Rules should be designed with the age of the child in mind. State them in a positive way if possible. Instead of saying “no fighting with your sister,” you might say “be respectful of your sister.” Keep in mind that you will need to monitor these rules, so they should be easily observed.
Rules can cover several areas including:
• Health and Safety. Use rules to create healthy habits and keep kids safe. Sample rules include “brush your teeth every morning after breakfast” or “wear your helmet while riding your bike.”
• Family Values. Create rules that instill morality and values. Examples include “tell the truth” or “treat others with respect.”
• Social Skills. Use rules to teach appropriate ways to interact with others. For instance, some rules may be “no cellphones at the dinner table” or “share your toys with your siblings.”
• Life Skills. These rules would encompass chores like “make your bed every morning” or “take the dog for a walk every day after dinner.”
Setting house rules can be a great way to instill in children that there are expectations to follow as a member of the family. They can teach youth that for the home to run smoothly, every member of the family must contribute.
When establishing house rules, be specific and clear about the behavior you expect of your youth. For example, if you want your youth to do his or her homework, be specific as to when it should be completed. Would you like it done immediately after school, before dinner, or by 7 p.m.?
For family rules to work well, everyone needs to know, understand, and follow the rules. Even parents need to follow the rules to model the expected behavior. By doing this, children do not get mixed messages about what is allowed or not allowed. For example, perhaps a rule is that no cellphones are used during dinner.
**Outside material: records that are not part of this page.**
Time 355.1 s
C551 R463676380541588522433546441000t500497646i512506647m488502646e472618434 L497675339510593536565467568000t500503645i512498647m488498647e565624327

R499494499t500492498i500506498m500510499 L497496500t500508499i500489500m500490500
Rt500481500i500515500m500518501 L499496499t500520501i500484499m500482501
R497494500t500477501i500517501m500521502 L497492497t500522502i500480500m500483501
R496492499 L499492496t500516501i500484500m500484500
However, if a parent or caregiver takes a call or checks email during the meal, it sends a mixed message to the kids.
There are several things families can do when creating house rules to ensure success and maintain consistency.
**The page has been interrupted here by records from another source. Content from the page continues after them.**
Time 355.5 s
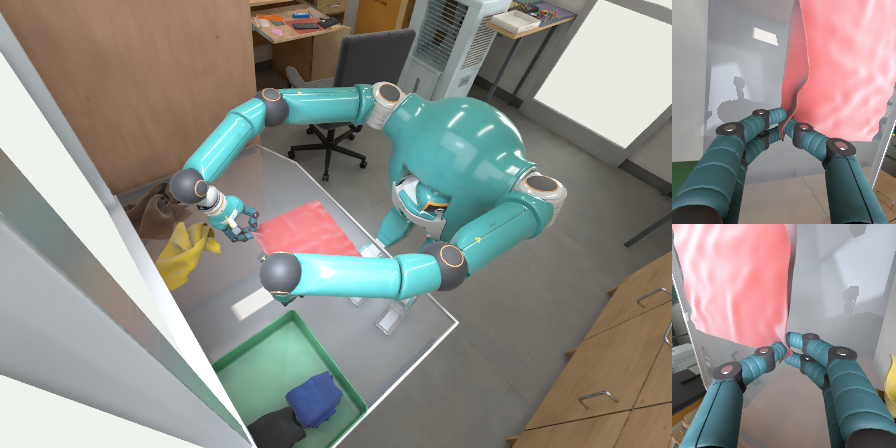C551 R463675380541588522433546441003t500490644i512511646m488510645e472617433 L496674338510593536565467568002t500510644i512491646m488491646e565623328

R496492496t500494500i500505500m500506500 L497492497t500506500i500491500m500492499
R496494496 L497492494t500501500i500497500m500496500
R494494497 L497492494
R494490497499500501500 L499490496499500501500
• Post them in the house so everyone can review them.
• Discuss the rules with other adults who care for the youth so everyone knows what is expected and consistency is maintained.
• Once you establish rules, be sure to enforce them consistently. Rules that are not enforced consistently are ineffective.
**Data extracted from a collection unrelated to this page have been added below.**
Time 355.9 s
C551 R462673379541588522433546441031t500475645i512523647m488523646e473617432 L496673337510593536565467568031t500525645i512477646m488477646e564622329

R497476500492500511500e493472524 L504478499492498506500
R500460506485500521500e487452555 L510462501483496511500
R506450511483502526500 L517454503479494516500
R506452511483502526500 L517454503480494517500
• Provide consequences for broken rules. Remember that sometimes kids break rules because they forget rather than being defiant and testing the limits. But consistency and follow through with consequences is important. Have the youth involved in determining consequences. Some consequences could be things like a time out for younger children, loss of privileges, or having to do an extra chore.
• Review the rules from time to time. They may need to be adjusted, especially as a family grows and changes.
Finally, help kids follow the rules without yelling, criticizing or blaming. If that occurs, children can develop a poor self-esteem or become rebellious. Stay calm when rules are broken. Be sure the child understands the rule and follow through with the consequence.
For more information on parenting, check out the Thrive parenting series. A Penn State-developed resource, Thrive, is a free online developmentally age-appropriate parenting program for parents of children ages from birth to 18 years. To access the program, visit https://thrive.psu.edu.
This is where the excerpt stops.